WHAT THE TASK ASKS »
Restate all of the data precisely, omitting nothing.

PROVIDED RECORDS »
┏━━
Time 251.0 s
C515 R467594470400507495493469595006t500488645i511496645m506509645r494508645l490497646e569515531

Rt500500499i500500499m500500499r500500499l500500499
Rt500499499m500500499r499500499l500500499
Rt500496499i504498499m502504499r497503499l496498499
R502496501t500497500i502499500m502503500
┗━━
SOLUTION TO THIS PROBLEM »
Time 251.0 s
C515 R467594470400507495493469595006t500488645i511496645m506509645r494508645l490497646e569515531

Rt500500499i500500499m500500499r500500499l500500499
Rt500499499m500500499r499500499l500500499
Rt500496499i504498499m502504499r497503499l496498499
R502496501t500497500i502499500m502503500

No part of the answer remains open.